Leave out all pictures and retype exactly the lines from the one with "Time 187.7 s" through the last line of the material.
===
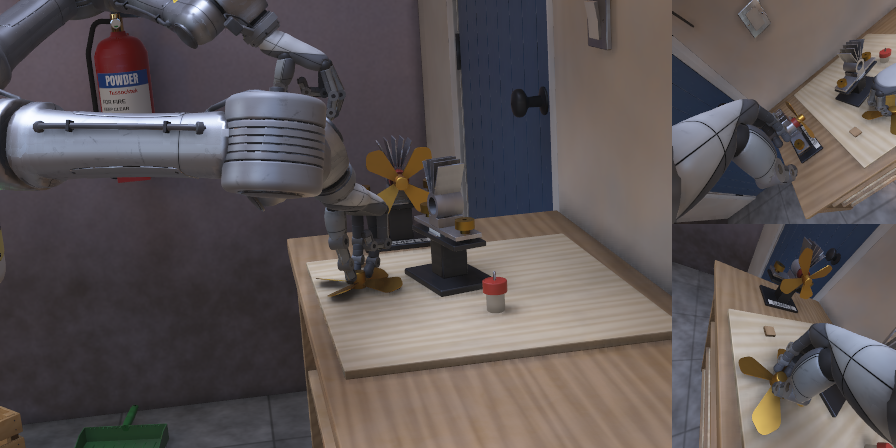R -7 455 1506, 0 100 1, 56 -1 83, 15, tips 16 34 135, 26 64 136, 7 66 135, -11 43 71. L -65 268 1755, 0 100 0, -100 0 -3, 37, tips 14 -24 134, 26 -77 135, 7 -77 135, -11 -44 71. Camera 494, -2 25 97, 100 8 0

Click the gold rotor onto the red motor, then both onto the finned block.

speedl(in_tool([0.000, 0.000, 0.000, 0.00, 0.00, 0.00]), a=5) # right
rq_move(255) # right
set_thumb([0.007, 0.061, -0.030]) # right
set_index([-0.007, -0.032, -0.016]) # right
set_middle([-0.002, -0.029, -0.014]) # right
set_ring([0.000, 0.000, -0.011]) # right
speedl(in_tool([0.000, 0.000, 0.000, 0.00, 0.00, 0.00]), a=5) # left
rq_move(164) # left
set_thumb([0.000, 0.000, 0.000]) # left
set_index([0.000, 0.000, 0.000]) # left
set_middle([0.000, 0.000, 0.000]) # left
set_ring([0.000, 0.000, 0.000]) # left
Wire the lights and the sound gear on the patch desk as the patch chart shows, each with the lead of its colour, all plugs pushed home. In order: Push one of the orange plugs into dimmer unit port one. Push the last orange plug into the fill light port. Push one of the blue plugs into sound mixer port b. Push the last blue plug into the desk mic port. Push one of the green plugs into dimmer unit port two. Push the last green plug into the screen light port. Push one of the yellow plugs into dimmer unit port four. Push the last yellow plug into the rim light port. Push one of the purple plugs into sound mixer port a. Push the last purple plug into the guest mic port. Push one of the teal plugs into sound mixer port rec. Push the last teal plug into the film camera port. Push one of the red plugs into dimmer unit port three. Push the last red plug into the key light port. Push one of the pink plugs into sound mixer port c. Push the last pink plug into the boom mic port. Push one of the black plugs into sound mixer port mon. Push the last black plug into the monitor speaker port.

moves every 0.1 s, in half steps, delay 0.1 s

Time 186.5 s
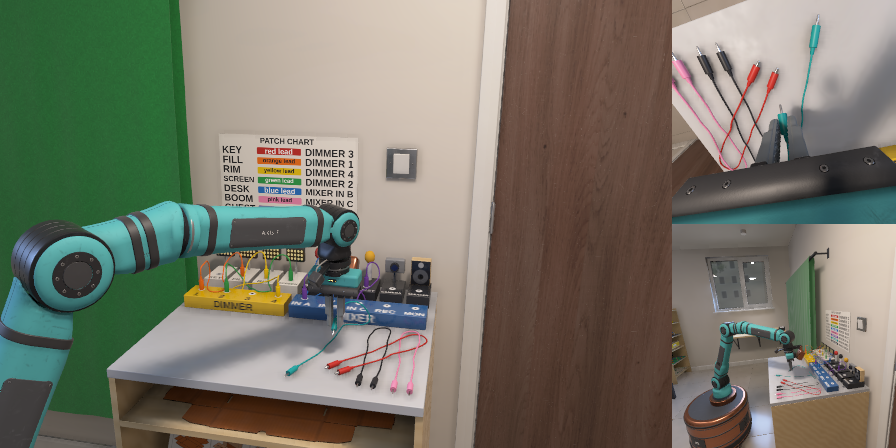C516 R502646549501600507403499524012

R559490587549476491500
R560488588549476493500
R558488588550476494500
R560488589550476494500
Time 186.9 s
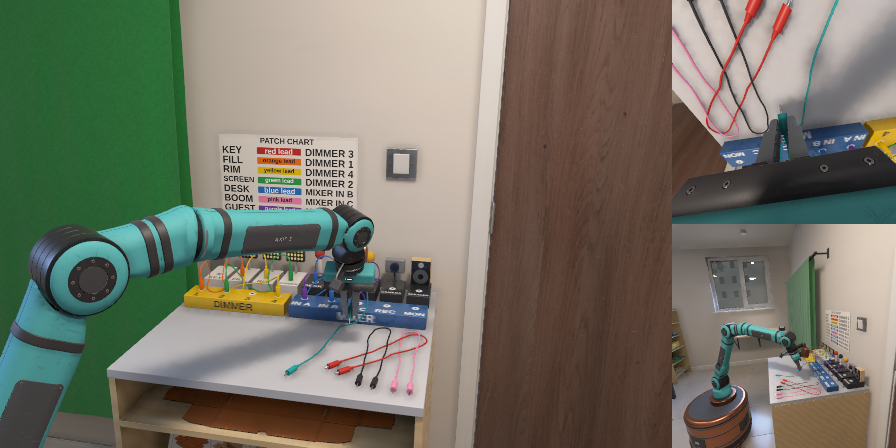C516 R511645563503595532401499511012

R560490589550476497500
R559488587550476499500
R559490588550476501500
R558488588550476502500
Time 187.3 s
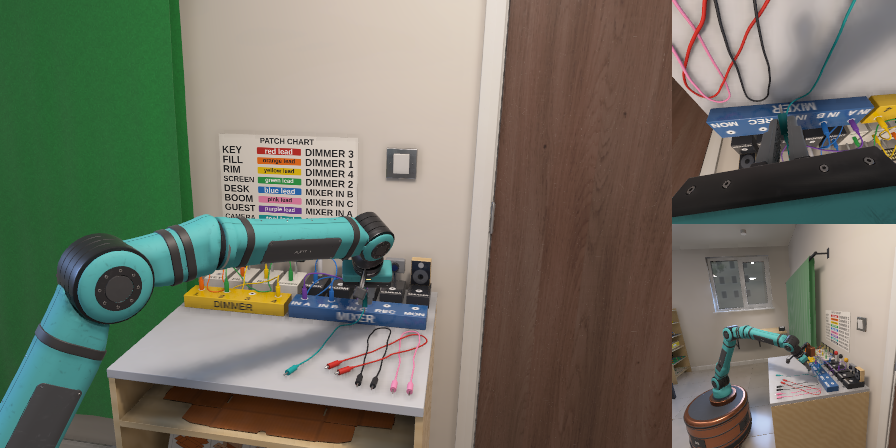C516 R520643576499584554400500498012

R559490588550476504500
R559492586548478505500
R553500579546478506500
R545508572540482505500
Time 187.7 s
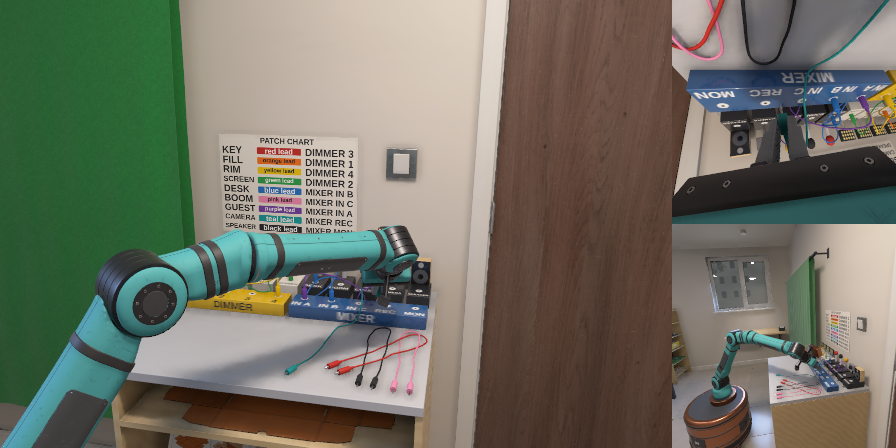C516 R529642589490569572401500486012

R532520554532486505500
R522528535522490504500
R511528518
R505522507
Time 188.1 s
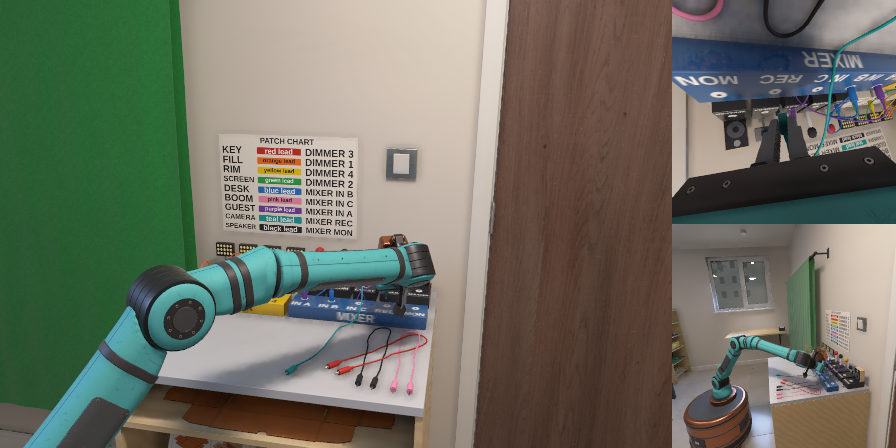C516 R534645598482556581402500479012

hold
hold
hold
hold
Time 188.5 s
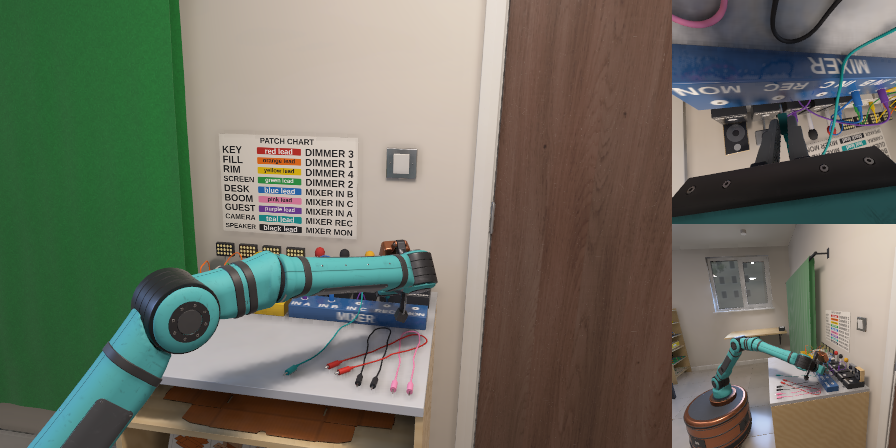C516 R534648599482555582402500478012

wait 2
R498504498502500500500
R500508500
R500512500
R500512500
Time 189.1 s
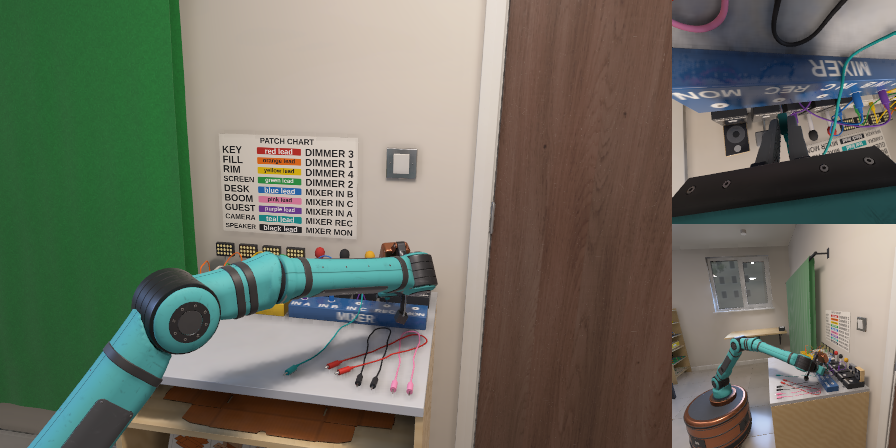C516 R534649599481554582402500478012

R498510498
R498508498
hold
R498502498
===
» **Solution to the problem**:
Time 187.7 s
C516 R529642589490569572401500486012

R532520554532486505500
R522528535522490504500
R511528518
R505522507
Time 188.1 s
C516 R534645598482556581402500479012

hold
hold
hold
hold
Time 188.5 s
C516 R534648599482555582402500478012

wait 2
R498504498502500500500
R500508500
R500512500
R500512500
Time 189.1 s
C516 R534649599481554582402500478012

R498510498
R498508498
hold
R498502498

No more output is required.